Я опустил взгляд на второй конверт на столике. Тот, что со снимком экрана. Руки у меня тряслись.

Я положил первый конверт на стол.

Я знал, что в кладовке вделан в стену маленький сейф. Пошел туда и отпер его. Ввел шифр – день рождения матери: 2-27-61 – и положил конверты внутрь.

Китс пишет: «Красота есть правда, правда – красота». Что есть правда?

Конверты знали ответ.

Однажды я либо напьюсь и вскрою показания счетчиков, либо нет.

Во втором конверте либо интерференционная картина, либо нет. Да или нет.

Ответ уже распечатан.

* * *

Я дождался прихода Сатвика в его кабинете. Он положил портфель на стол, удивился, заметив меня в офисном кресле. Посмотрел на меня, на часы и снова на меня.

– Что ты здесь делаешь?

– Тебя жду.

– Давно?

– С половины пятого.

Он осмотрел кабинет, проверяя, не трогал ли я чего. Те же завалы электронных проводов и деталей. Для нас, остальных, это был хаос, но Сатвик, пожалуй, помнил здесь каждую мелочь. Я откатил кресло от стола, сплел пальцы на затылке.

Сатвик просто смотрел на меня. Сатвик был умен. Он ждал.

– Ты мог бы приспособить к датчику индикатор? – спросил я.

– Какой индикатор?

– Световой.

– Как это?

– Чтобы прохождение электрона через щель отмечалось не на шкале, а световым сигналом?

Он насупил брови.

– Должно быть несложно. А зачем?

– Я думал, что экспериментом с двойной щелью уже ничего не докажешь, но мог и ошибиться.

– Что еще осталось?

Я наклонился к нему.

– Точное определение недетерминированной системы.

11

В то же утро при опыте присутствовал Забивала. Стоял в темном полумраке комнаты 271. Гудела машина. Он наблюдал картину интерференции – узкие светящиеся полоски.

– Ты видишь перед собой одну вторую корпускулярно-волновой природы света, – сказал я ему.

– А как выглядит вторая полвина?

Я включил датчики. Интерференционная картина распалась на две отчетливые полоски.

– Так.

– О, – сказал Забивала, – я об этом слышал.

* * *

Мы стояли в лаборатории Забивалы. Лягушки плавали.

– Они ведь сознают, что такое свет? – спросил я.

– Глаза у них есть.

– Да, но сознают ли они его?

– Да, на зрительные стимулы они реагируют. Охотники должны видеть добычу.

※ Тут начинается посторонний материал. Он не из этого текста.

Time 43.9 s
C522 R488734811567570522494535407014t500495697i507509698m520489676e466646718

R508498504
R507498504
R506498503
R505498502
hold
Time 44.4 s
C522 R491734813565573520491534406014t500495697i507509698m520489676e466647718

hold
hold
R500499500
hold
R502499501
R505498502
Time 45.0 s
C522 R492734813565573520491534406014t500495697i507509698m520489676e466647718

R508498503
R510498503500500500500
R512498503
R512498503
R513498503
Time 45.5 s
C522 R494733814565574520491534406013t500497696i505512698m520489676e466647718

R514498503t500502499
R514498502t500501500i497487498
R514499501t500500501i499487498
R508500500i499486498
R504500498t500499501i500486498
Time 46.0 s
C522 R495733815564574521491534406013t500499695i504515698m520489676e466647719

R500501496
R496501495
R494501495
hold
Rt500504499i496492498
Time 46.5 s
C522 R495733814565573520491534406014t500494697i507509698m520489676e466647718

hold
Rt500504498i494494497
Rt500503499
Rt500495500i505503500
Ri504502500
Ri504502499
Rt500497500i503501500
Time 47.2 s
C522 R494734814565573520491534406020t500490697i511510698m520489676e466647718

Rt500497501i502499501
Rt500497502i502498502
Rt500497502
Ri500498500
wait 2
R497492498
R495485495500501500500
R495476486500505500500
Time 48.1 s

Я склонился над стеклянным аквариумом.

– Но мне нужно знать, сознают ли?

* * *

– Чем ты раньше занимался?

– Квантами.

– То есть? – переспросил Забивала.

Я попробовал отговориться:

– Разные проекты. Твердотельные фотонные устройства. Преобразования Фурье, жидкостный ЯМР.

– Преобразования Фурье?

– Система уравнений, позволяющая перевести волновую функцию в визуальную форму.

Взгляд Забивалы напрягся. Он повторил очень медленно, подчеркивая каждое слово:

– Чем занимался ты, конкретно?

– Компьютерами, – признался я. – Мы работали с компьютерами. Квантовые вычисления до шестнадцати кубитов. Мы сотрудничали со стартаповой командой молодежи. Те были прикладники, а я занимался теорией.

– А прикладной частью кто?

– Мой друг Стюарт. Он интересовался задачами динамического моделирования. Как упаковать в поверхности побольше полигонов при передаче объема на плоскости.

– И что получилось?

– Мы на порядок величины увеличили точность моделирования, но наткнулись на ограничение вычислительной мощности системы. Под конец мы с помощью преобразований Фурье переводили волновые кривые в визуальную форму.

– Волны в изображение?

– Угу.

– Зачем?

– Для меня это было вызовом. Убедиться, что такое возможно. У других имелись более существенные причины.

– Например?

– Пробить предел полигонного бюджета системы. Для эффективной передачи объема. Стюарт занимался усовершенствованием железа. Проектированием. Организацией собственной фирмы. На самом деле таким вещам всегда находится применение.

– Получилось?

– С фирмой? Да, она сейчас базируется в Индиане.

– Нет, с компьютером.

– Ах, ты об этом. В некотором роде. Мы достигли шестнадцатикубитного когерентного состояния, а для его расшифровки использовали ядерный резонанс.

– Почему же «в некотором роде»? Значит, не получилось?

– Нет, система работала – определенно, работала, – сказал я. – Даже когда ее отключали.

* * *

Два дня, пока Сатвик налаживал световой сигнал, я возился с ящиком.

Забивала доставил лягушек в субботу. Мы отделили здоровых от больных, здоровых от уродцев.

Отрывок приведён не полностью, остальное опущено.